Did I mention that Jesus came from the east, from Jericho? Well, at about the same time and on the same day, it is not hard to realize that another entourage was also entering Jerusalem. From the west, in anticipation of the high holy days of the Jewish people, the Roman Governor, blood red cloak nobly falling from his broad armored shoulders, also entered the City, he atop a mighty war horse and with scores of troops following him. His standard, bearing the letters SPQR (Senatus Populusque Romanus or Senate and People of Rome), raised at his side for all to see … and respect. Any of the locals in the road would have immediately stepped aside and cowered in fear.
Pontius Pilate, the steel hardened, iron fisted representative of Roman authority and power, would make his presence known in Jerusalem just in case there was any trouble. (He lived, of course, in the far more civilized and cooler sea-side resort of Caesarea.) Anyway, Pilate would reinforce the garrison at this time of year because experience told him that thousands and thousands of pilgrims flock into Jerusalem and the surrounding areas for Passover. No sense in taking any chances. Pilate did not like the Jews, did not like crowds, and especially did not like crowds of Jews. He did not want a riot or worse some sort of zealot insurrection. He remembered that Passover celebrates Moses’ earlier liberation of the Jewish people from the oppression of Pharaoh. This Roman Governor wanted no repeats of past history. Pilate’s strategy was simple, tried and true: show massive force and hard-line control.

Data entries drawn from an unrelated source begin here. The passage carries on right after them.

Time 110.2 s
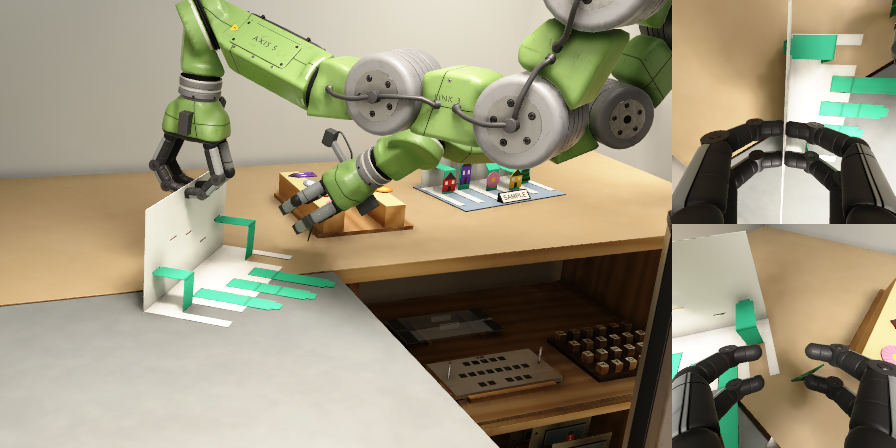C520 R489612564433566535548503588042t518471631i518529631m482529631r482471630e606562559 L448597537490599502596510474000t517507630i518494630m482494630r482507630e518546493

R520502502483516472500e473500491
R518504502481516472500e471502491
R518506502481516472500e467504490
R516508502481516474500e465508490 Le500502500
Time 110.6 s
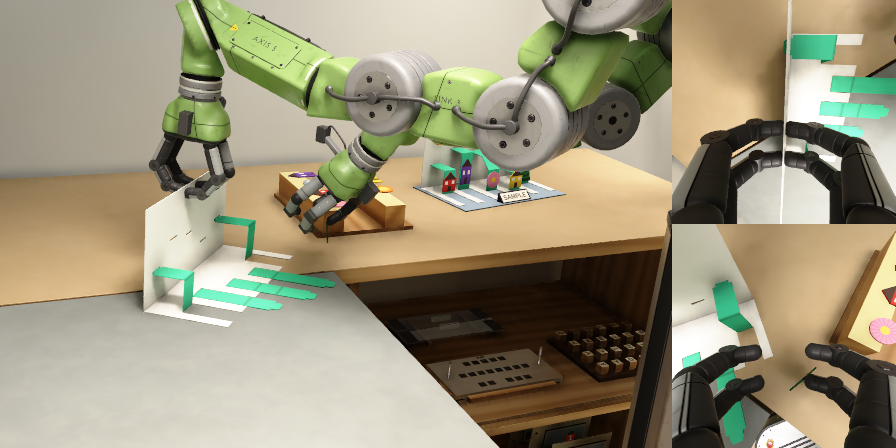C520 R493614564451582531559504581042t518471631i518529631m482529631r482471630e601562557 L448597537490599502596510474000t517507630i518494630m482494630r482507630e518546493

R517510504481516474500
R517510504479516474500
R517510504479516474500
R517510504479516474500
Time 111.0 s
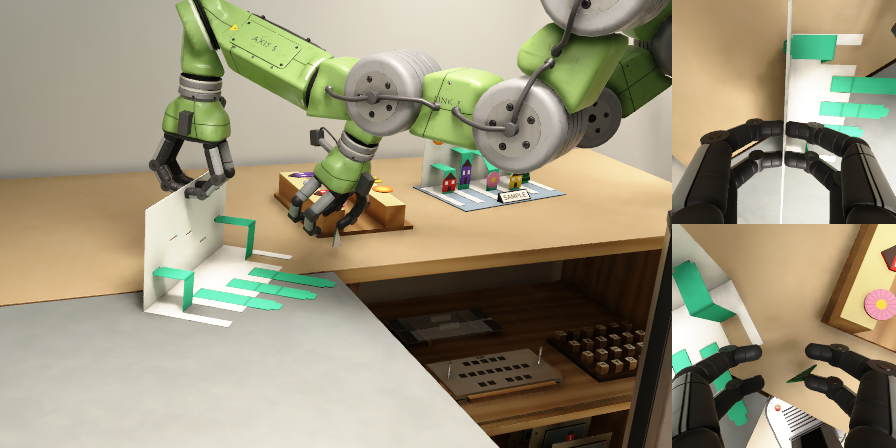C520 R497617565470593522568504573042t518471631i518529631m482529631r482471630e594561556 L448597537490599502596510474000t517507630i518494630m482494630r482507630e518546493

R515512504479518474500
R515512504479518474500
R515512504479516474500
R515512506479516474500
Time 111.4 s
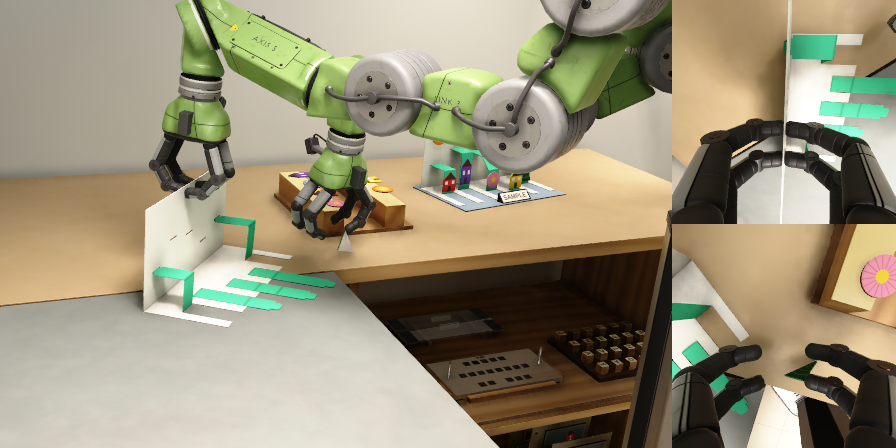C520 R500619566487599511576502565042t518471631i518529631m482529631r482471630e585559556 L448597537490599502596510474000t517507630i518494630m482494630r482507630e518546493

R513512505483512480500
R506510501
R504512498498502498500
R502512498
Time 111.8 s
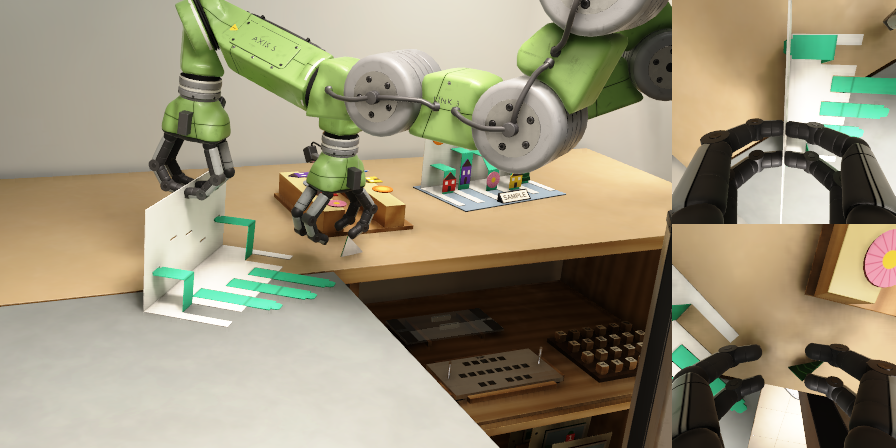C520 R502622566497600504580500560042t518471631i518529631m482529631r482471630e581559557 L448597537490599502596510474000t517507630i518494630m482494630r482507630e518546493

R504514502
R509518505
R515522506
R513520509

So, are you beginning to appreciate the unfolding drama, the blatant contrast. From the east comes a Jewish peasant riding on a donkey’s colt and being hailed as king with crowds and crowds of excited and friendly onlookers accompanying him. His is an anti-imperialist parade! From the west comes Pilate, the Governor, riding in crisp military formation and representing Caesar (the king of the Roman Empire and so also Palestine!). These two processions reflect the conflict about to be played out. Just who is king? Whose kingdom is this? Is the true king a king of war or peace? The tension between Jesus’ kingdom of God program clashes directly with Rome’s imperial control and authority; moreover, theologically the Gospels’ Jesus directly challenges Caesar’s own claim to divinity.
And so, Holy Week begins … again. Where in the crowd are you?
Amen.
References from The Last Week, Marcus Borg & John Dominic Crossan. Harper SF, 2006.